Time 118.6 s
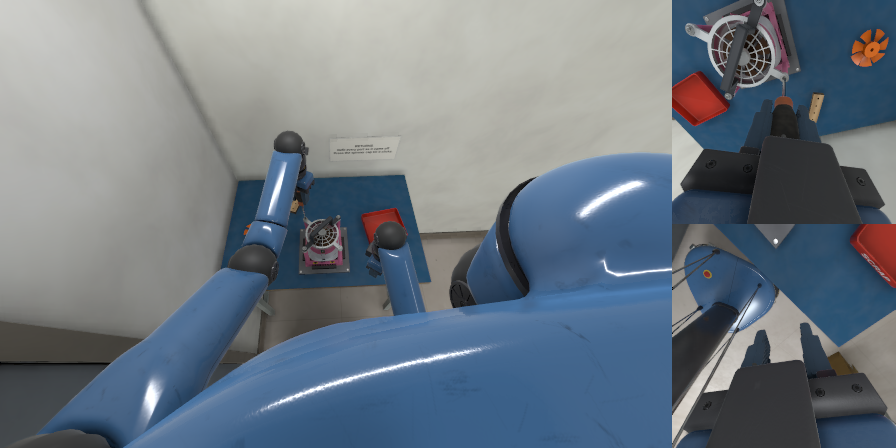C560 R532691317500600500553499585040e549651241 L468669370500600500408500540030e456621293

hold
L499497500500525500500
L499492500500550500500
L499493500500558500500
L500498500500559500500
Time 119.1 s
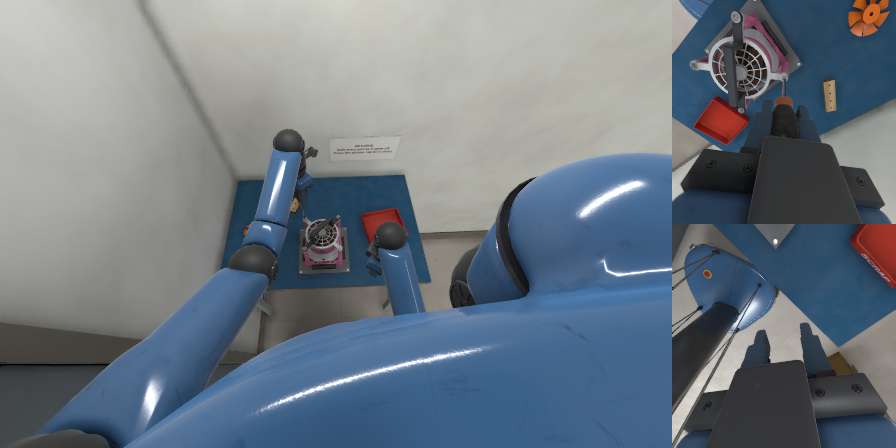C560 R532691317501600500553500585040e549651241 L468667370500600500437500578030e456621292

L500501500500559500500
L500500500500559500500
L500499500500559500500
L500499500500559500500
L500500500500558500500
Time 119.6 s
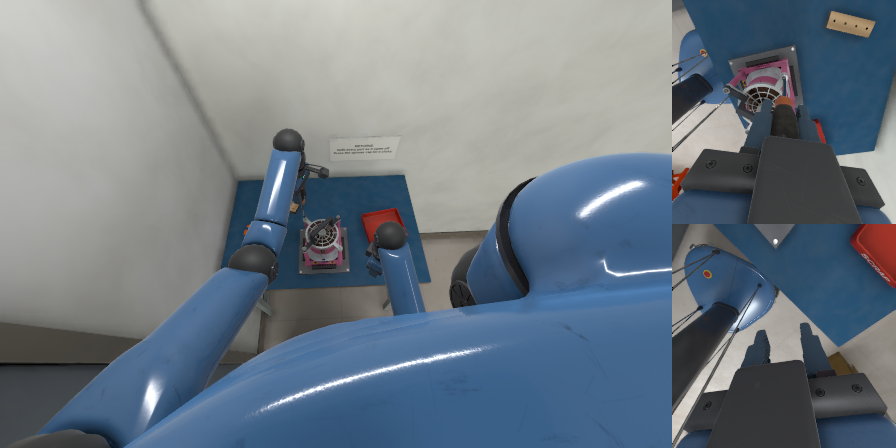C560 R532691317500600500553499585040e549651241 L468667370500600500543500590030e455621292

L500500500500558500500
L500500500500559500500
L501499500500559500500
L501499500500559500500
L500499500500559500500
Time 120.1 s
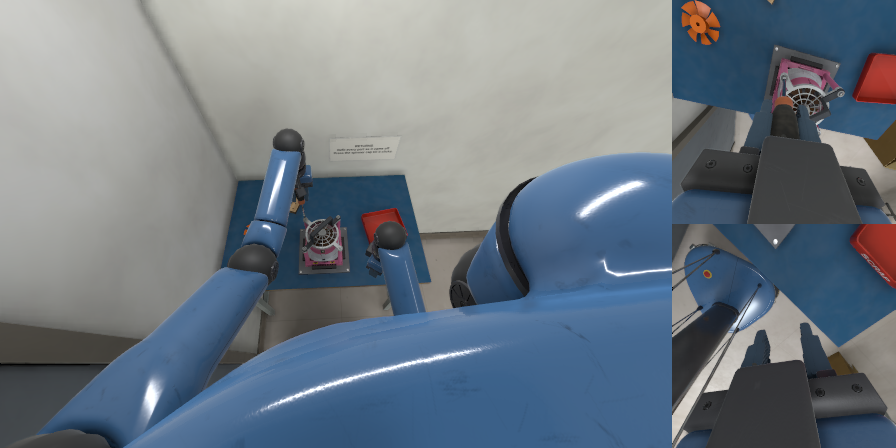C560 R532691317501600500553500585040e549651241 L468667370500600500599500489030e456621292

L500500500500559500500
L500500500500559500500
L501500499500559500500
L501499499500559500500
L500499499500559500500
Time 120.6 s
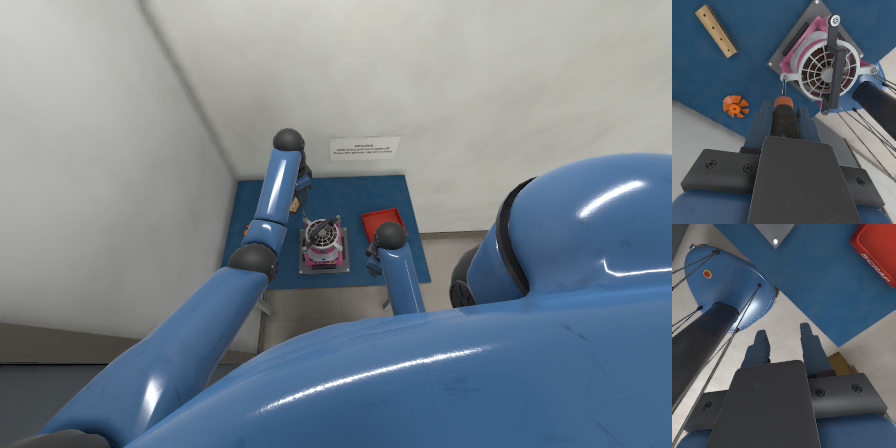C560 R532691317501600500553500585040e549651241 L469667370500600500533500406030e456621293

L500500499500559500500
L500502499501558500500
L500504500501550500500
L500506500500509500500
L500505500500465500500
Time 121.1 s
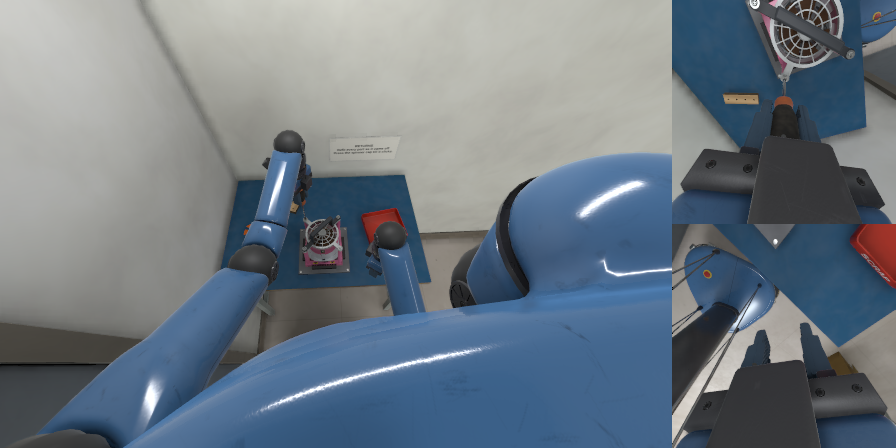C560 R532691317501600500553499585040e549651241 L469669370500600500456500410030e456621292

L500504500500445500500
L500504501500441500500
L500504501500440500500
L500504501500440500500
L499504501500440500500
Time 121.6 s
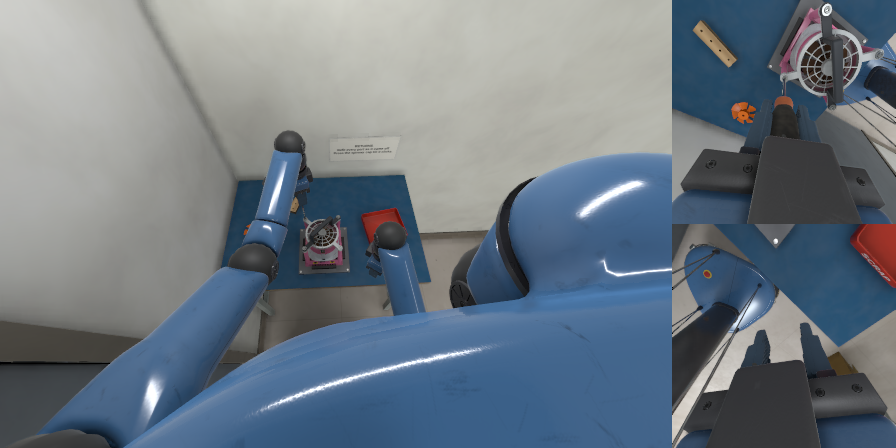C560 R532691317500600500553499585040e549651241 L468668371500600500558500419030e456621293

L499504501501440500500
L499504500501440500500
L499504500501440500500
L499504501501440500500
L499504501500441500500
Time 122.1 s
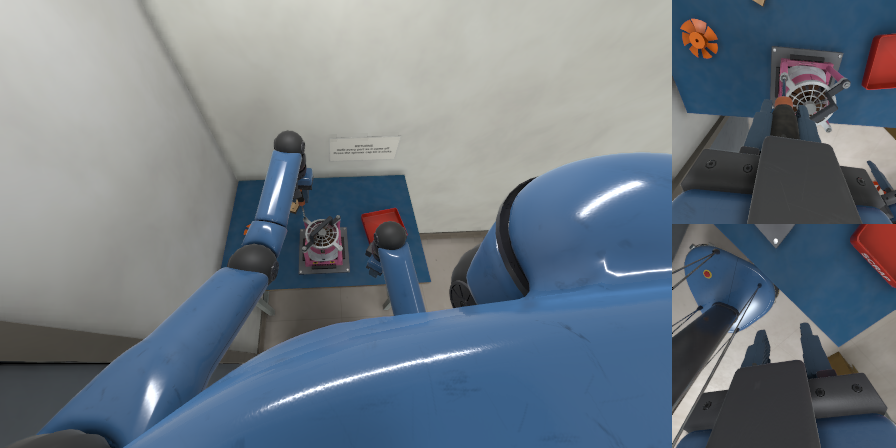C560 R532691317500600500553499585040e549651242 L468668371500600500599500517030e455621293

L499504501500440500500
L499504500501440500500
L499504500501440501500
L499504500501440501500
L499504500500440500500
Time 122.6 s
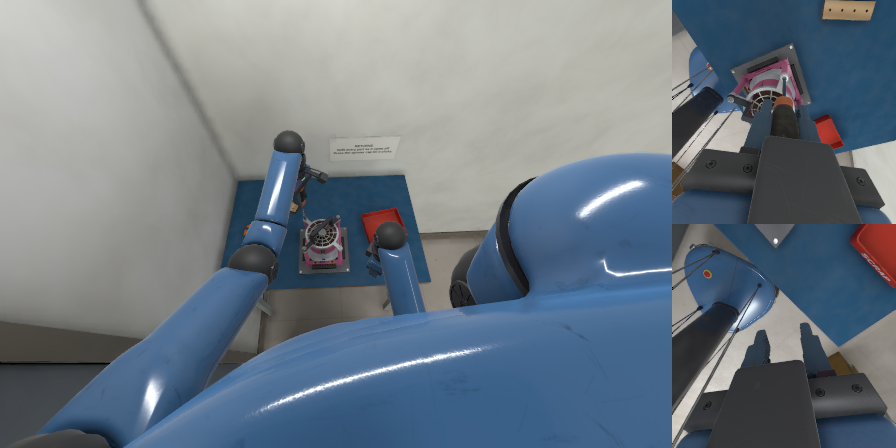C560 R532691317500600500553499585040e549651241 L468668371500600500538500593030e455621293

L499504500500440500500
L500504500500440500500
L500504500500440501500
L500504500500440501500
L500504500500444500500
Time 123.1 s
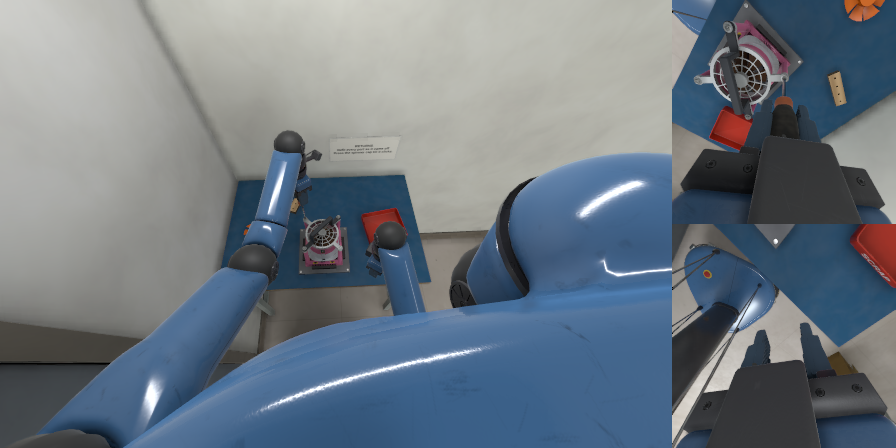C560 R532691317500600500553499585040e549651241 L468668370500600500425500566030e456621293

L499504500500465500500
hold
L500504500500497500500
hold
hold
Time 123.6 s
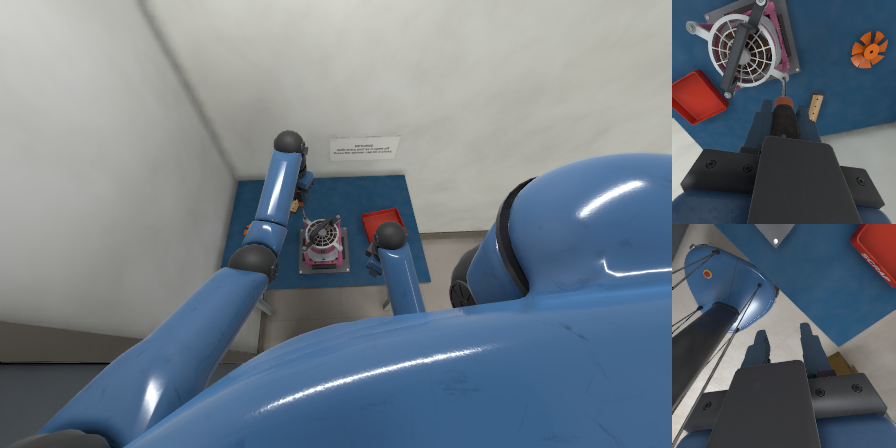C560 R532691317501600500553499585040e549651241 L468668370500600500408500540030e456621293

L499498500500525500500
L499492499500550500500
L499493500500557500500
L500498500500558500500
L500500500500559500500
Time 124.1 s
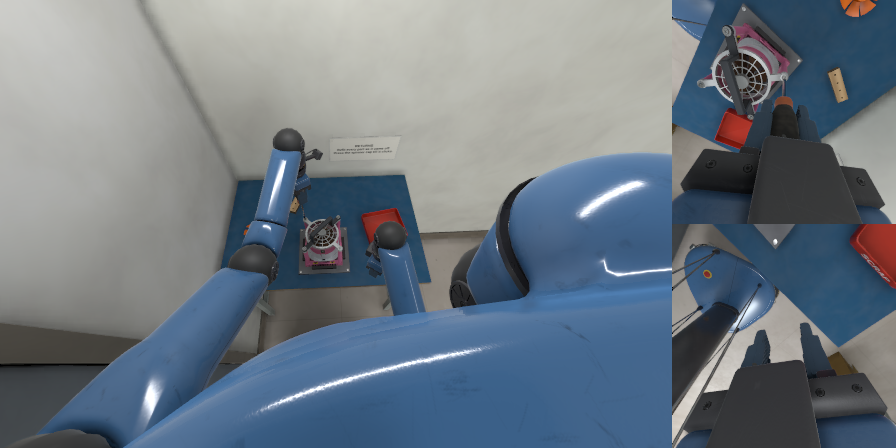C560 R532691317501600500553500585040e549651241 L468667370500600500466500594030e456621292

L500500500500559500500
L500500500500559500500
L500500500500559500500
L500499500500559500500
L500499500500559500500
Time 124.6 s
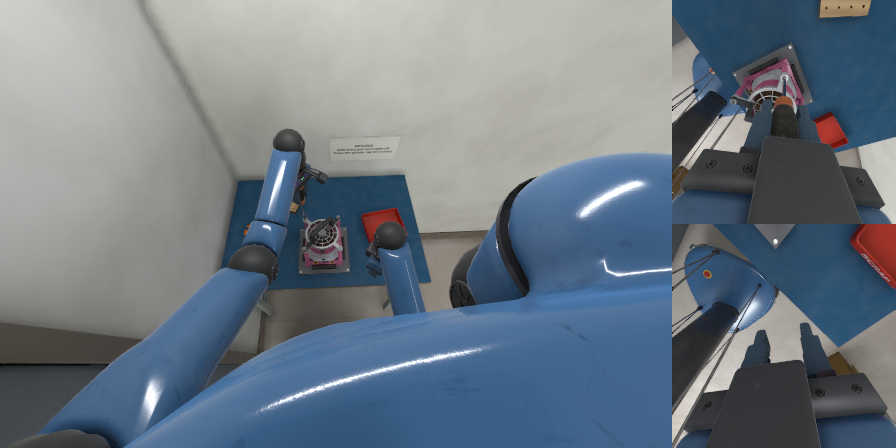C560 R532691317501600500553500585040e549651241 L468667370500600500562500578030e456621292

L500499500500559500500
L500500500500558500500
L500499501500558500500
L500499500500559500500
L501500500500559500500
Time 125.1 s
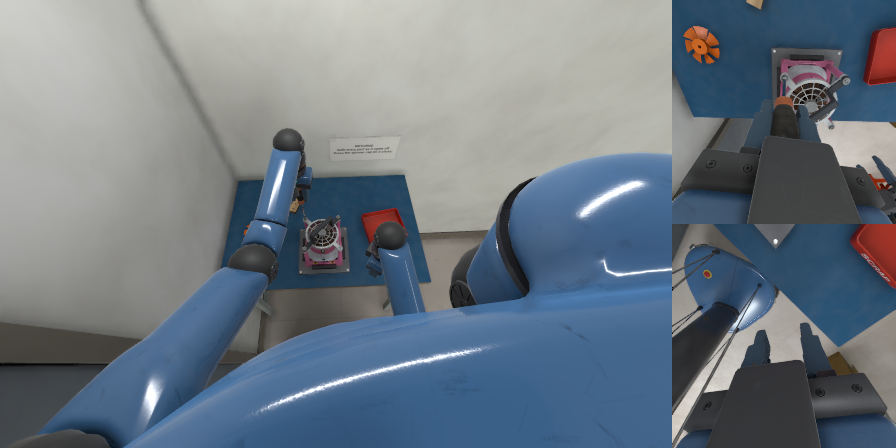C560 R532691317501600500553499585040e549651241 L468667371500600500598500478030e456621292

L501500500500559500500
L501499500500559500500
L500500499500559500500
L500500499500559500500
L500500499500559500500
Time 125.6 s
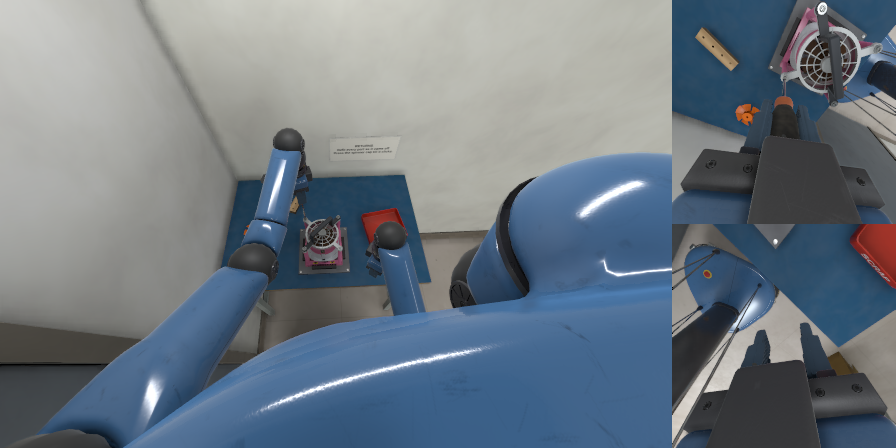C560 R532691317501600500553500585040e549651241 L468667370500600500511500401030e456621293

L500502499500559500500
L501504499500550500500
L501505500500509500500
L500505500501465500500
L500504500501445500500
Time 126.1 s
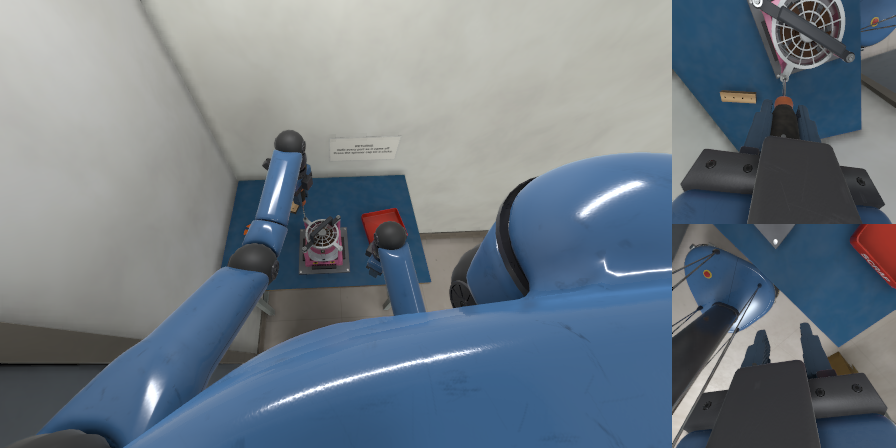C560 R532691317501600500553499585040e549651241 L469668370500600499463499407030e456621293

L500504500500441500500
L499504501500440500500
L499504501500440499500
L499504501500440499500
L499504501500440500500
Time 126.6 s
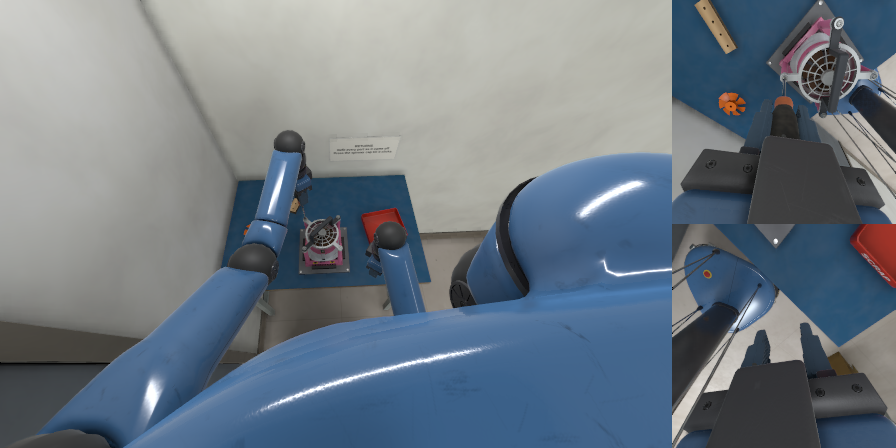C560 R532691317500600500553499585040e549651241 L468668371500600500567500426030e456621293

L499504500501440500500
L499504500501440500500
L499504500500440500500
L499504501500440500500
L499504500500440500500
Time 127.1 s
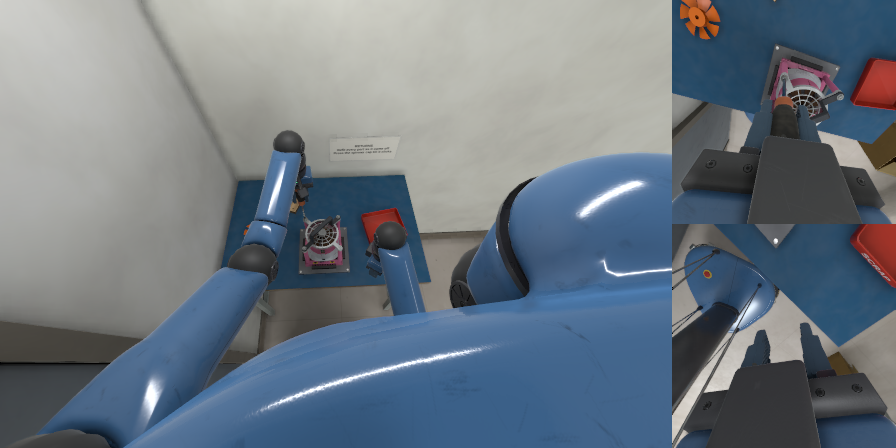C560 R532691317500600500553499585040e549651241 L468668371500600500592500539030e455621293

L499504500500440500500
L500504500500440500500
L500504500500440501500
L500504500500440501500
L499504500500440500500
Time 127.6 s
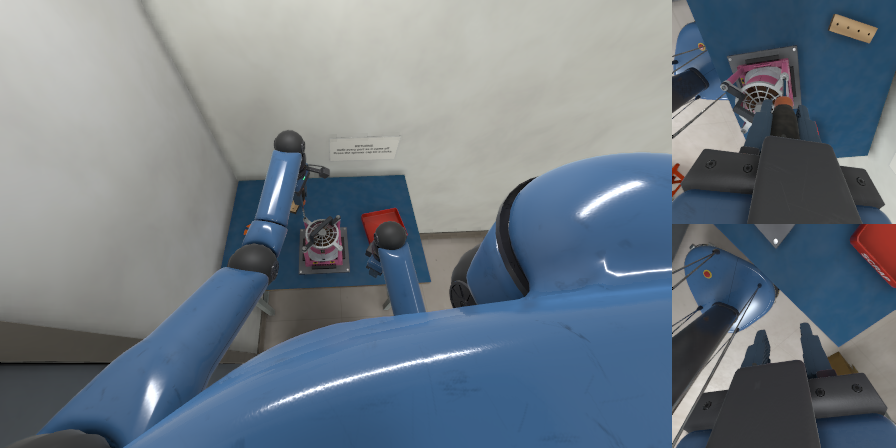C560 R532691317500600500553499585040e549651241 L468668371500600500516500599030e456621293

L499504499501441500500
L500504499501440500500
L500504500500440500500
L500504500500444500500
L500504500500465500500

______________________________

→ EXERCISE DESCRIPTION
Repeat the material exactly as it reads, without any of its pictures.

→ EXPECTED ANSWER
Time 118.6 s
C560 R532691317500600500553499585040e549651241 L468669370500600500408500540030e456621293

hold
L499497500500525500500
L499492500500550500500
L499493500500558500500
L500498500500559500500
Time 119.1 s
C560 R532691317501600500553500585040e549651241 L468667370500600500437500578030e456621292

L500501500500559500500
L500500500500559500500
L500499500500559500500
L500499500500559500500
L500500500500558500500
Time 119.6 s
C560 R532691317500600500553499585040e549651241 L468667370500600500543500590030e455621292

L500500500500558500500
L500500500500559500500
L501499500500559500500
L501499500500559500500
L500499500500559500500
Time 120.1 s
C560 R532691317501600500553500585040e549651241 L468667370500600500599500489030e456621292

L500500500500559500500
L500500500500559500500
L501500499500559500500
L501499499500559500500
L500499499500559500500
Time 120.6 s
C560 R532691317501600500553500585040e549651241 L469667370500600500533500406030e456621293

L500500499500559500500
L500502499501558500500
L500504500501550500500
L500506500500509500500
L500505500500465500500
Time 121.1 s
C560 R532691317501600500553499585040e549651241 L469669370500600500456500410030e456621292

L500504500500445500500
L500504501500441500500
L500504501500440500500
L500504501500440500500
L499504501500440500500
Time 121.6 s
C560 R532691317500600500553499585040e549651241 L468668371500600500558500419030e456621293

L499504501501440500500
L499504500501440500500
L499504500501440500500
L499504501501440500500
L499504501500441500500
Time 122.1 s
C560 R532691317500600500553499585040e549651242 L468668371500600500599500517030e455621293

L499504501500440500500
L499504500501440500500
L499504500501440501500
L499504500501440501500
L499504500500440500500
Time 122.6 s
C560 R532691317500600500553499585040e549651241 L468668371500600500538500593030e455621293

L499504500500440500500
L500504500500440500500
L500504500500440501500
L500504500500440501500
L500504500500444500500
Time 123.1 s
C560 R532691317500600500553499585040e549651241 L468668370500600500425500566030e456621293

L499504500500465500500
hold
L500504500500497500500
hold
hold
Time 123.6 s
C560 R532691317501600500553499585040e549651241 L468668370500600500408500540030e456621293

L499498500500525500500
L499492499500550500500
L499493500500557500500
L500498500500558500500
L500500500500559500500
Time 124.1 s
C560 R532691317501600500553500585040e549651241 L468667370500600500466500594030e456621292

L500500500500559500500
L500500500500559500500
L500500500500559500500
L500499500500559500500
L500499500500559500500
Time 124.6 s
C560 R532691317501600500553500585040e549651241 L468667370500600500562500578030e456621292

L500499500500559500500
L500500500500558500500
L500499501500558500500
L500499500500559500500
L501500500500559500500
Time 125.1 s
C560 R532691317501600500553499585040e549651241 L468667371500600500598500478030e456621292

L501500500500559500500
L501499500500559500500
L500500499500559500500
L500500499500559500500
L500500499500559500500
Time 125.6 s
C560 R532691317501600500553500585040e549651241 L468667370500600500511500401030e456621293

L500502499500559500500
L501504499500550500500
L501505500500509500500
L500505500501465500500
L500504500501445500500
Time 126.1 s
C560 R532691317501600500553499585040e549651241 L469668370500600499463499407030e456621293

L500504500500441500500
L499504501500440500500
L499504501500440499500
L499504501500440499500
L499504501500440500500
Time 126.6 s
C560 R532691317500600500553499585040e549651241 L468668371500600500567500426030e456621293

L499504500501440500500
L499504500501440500500
L499504500500440500500
L499504501500440500500
L499504500500440500500
Time 127.1 s
C560 R532691317500600500553499585040e549651241 L468668371500600500592500539030e455621293

L499504500500440500500
L500504500500440500500
L500504500500440501500
L500504500500440501500
L499504500500440500500
Time 127.6 s
C560 R532691317500600500553499585040e549651241 L468668371500600500516500599030e456621293

L499504499501441500500
L500504499501440500500
L500504500500440500500
L500504500500444500500
L500504500500465500500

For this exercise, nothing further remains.